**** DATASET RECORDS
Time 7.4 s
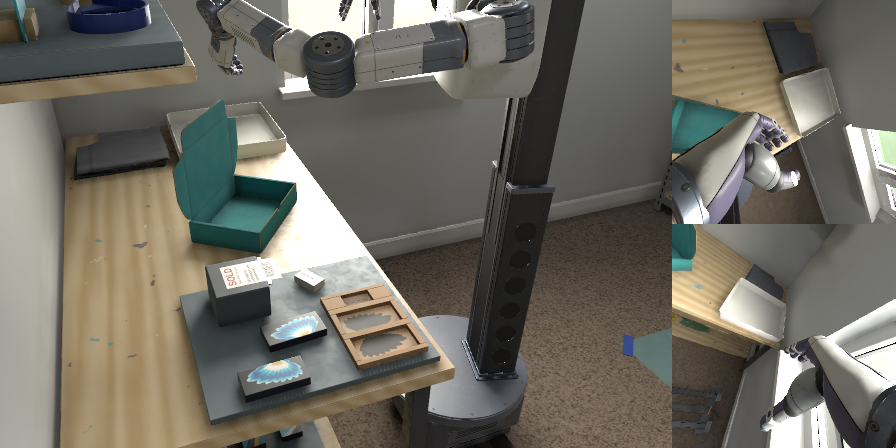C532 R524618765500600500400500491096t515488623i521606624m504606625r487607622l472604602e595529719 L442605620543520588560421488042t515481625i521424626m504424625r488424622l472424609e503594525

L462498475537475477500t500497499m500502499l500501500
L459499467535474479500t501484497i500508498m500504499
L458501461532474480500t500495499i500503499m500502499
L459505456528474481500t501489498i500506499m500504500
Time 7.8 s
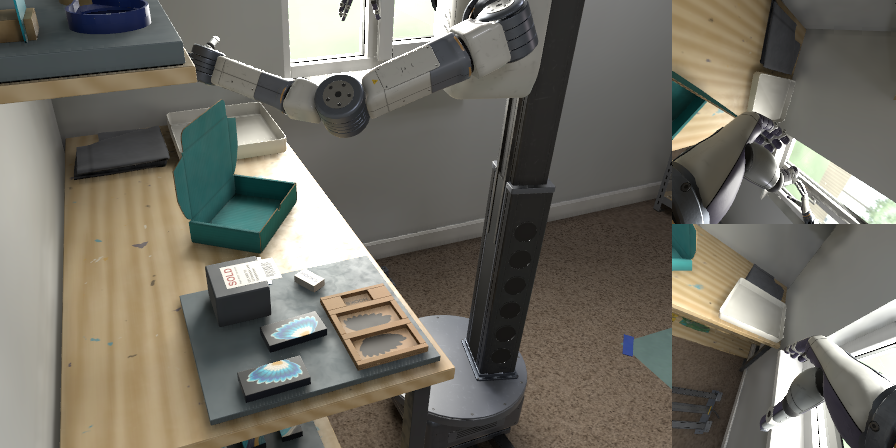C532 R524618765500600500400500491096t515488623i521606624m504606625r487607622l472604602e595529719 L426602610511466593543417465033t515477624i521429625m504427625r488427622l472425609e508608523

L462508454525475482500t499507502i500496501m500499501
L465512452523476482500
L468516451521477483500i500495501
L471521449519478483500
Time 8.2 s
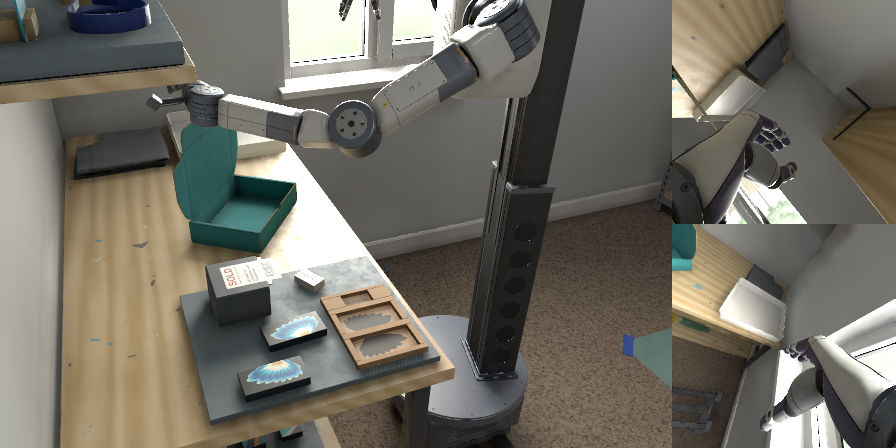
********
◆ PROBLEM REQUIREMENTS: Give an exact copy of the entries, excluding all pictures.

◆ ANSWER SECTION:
Time 7.4 s
C532 R524618765500600500400500491096t515488623i521606624m504606625r487607622l472604602e595529719 L442605620543520588560421488042t515481625i521424626m504424625r488424622l472424609e503594525

L462498475537475477500t500497499m500502499l500501500
L459499467535474479500t501484497i500508498m500504499
L458501461532474480500t500495499i500503499m500502499
L459505456528474481500t501489498i500506499m500504500
Time 7.8 s
C532 R524618765500600500400500491096t515488623i521606624m504606625r487607622l472604602e595529719 L426602610511466593543417465033t515477624i521429625m504427625r488427622l472425609e508608523

L462508454525475482500t499507502i500496501m500499501
L465512452523476482500
L468516451521477483500i500495501
L471521449519478483500
Time 8.2 s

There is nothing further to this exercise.